The Environment around the HF fill level inspection is part of its measurements

 The total impedance of the resonant circuit, say the impedance presented by the entire system, includes all metal masses around the bottle neck where the electromagnetic field reach its maximum intensity. No generator at all is connected to the permanent magnet visible in the figure. The orientation of the iron threads along the magnet magnetic field lines of force, illustrates visually the relevance of the Environment for the measurements







The contribution to the total impedance of the metal masses around the bottle cannot be ignored, because the conveyor:

  • and the side guides defining bottles’ passage thru the bridge, are massive metal objects (commonly grounded for safety reasons);
  • can be interested to the transient passage of parasitic currents, originating e.g. by several other conditions of the machinery around the Electronic Inspector.   

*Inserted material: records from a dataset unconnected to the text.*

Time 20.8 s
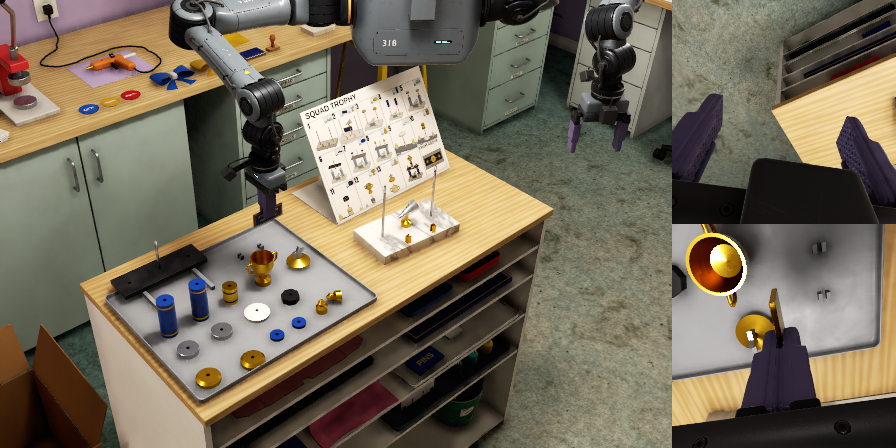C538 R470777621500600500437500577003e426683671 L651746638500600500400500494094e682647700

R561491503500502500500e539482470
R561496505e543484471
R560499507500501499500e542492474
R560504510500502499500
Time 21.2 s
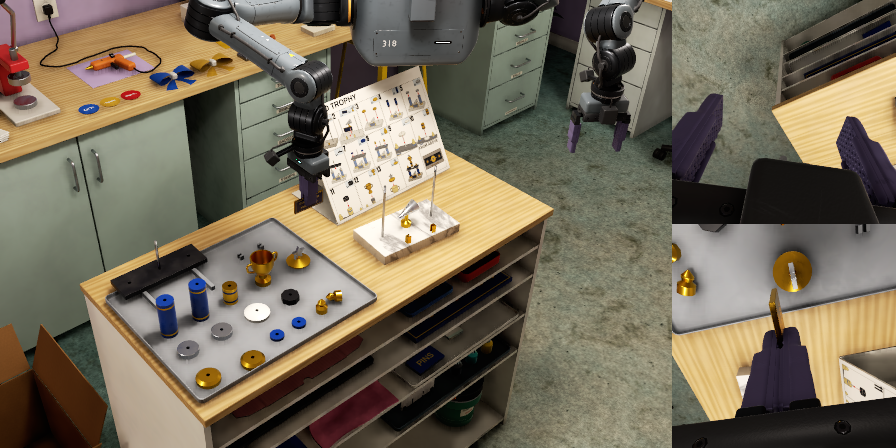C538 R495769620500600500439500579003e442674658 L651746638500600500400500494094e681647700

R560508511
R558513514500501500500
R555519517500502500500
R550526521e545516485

 A common copper multithreaded cable of this kind is the best way to immunize the HF fill level inspection circuit by the dagnine effects (e.g. false rejects) of the changes in the geometry of the metal masses around the bottle passage








It is always necessary to provide an excellent (Radio Frequency grade) connection of the HF bridge to the conveyor, like the one visible here at right side.   Also, it has to be cared that the bottles’ passage side guides' inner metal parts are connected the same way to the conveyor.  Wherever a doubt exists, it is necessary to add multi-wire copper cables, to reduce the impedance.  And this last is the keyword: a common multimeter, powered by a 3 VDC battery, cannot test in high frequency the impedance of such a circuit.   It can only measure the ohmic resistance component of the impedance complex vector. More, a measurement instrument for impedances is not something commonly available into Bottling Factories.  

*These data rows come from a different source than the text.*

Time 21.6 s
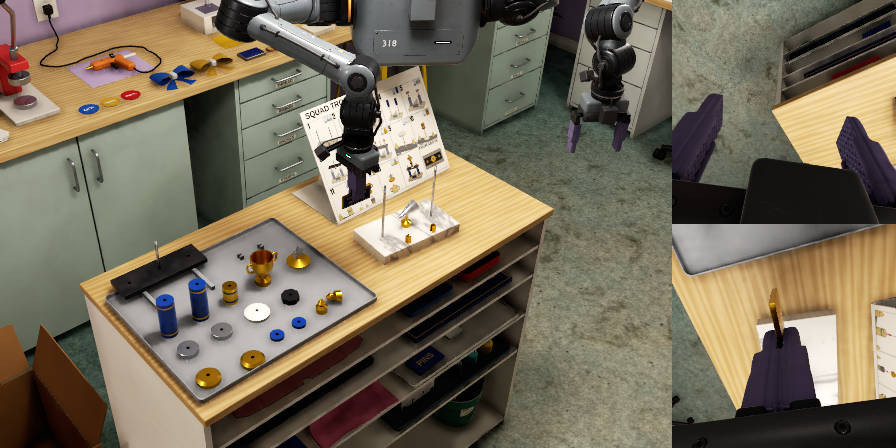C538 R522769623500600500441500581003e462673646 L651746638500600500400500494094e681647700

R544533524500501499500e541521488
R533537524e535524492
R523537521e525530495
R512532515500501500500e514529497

That’s why having a doubt, it is better to add copper meshes.   A common copper cable is thinked to handle, virtually without impedance, frequencies like 50 or 60 Hz.   But here they have to be grounded components whose frequency is 21 MHz, where skin effect shows itself in such a way that the current only flows in a thin external layer of each copper individual wire.   The impedance of the same copper conductor at 50 Hz is completely different than at  21 MHz: negligible in the first case and very high in the second.   The conveyor has to be perfectly balanced, on both axes X and Y, all around the inspection bridge.   As seen with more detail elsewhere in these pages, the exposure of clustered water molecules to high frequency electromagnetic fields, like the commonly used whose frequency ~ 21 MHz, implies a transient reorientation of part of the clusters, caused by the cyclically changing polarity of the field, a phenomenon named dielectric relaxation.  

The coloured graphic below at right side, shows the frequency spectrum of the dielectric permittivity, detailing its strongly dipolar character at a frequency of 21 MHz.  But, there is more than that: also the transient reorientation of part of the clusters and individual molecules, participates in the changes affecting the impedance of the resonant circuit. Red and blue colour curves represent respectively the real and the imaginary parts of the complex vector permittivity.  

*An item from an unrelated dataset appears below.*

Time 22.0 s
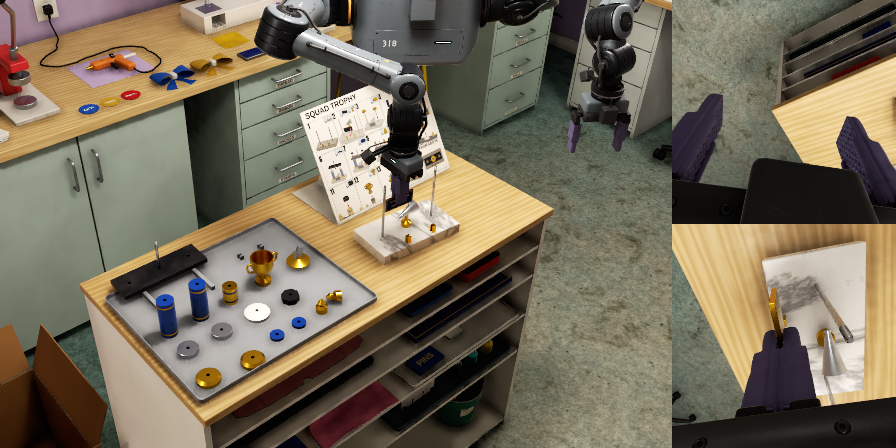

The real part related to the energy stored within the medium. The imaginary part related to the dissipation of energy within the medium.   

Changing the amount of water in the neck shall imply a net change on the current absorbed by the Generator, because of the change on the impedance of the entire circuit, caused by the change of permittivity of the Capacitor.


 Frequency spectrum of the complex dielectric permittivity ε.  Water dipolar bonds relaxation evidenced by yellow colour at the frequency of 21 MHz adopted by electronic inspectors’ HF filling level check.  The red and blue curves represent the real and imaginary components of the complex vector permittivity (image CC 3.0)



The electromagnetic field used as a fill level measurement instrument



The animation below, shows a hypothetical mechanical device that separates electric charge to produce an electric dipole. Initially, we have a negative and positive charge on top of each other. There is no net charge and no electric field anywhere in space.  Each charge is connected to a rod, and the rods are pulled apart. As the rods are pulled apart to their maximum extent, the charges are separated slightly. 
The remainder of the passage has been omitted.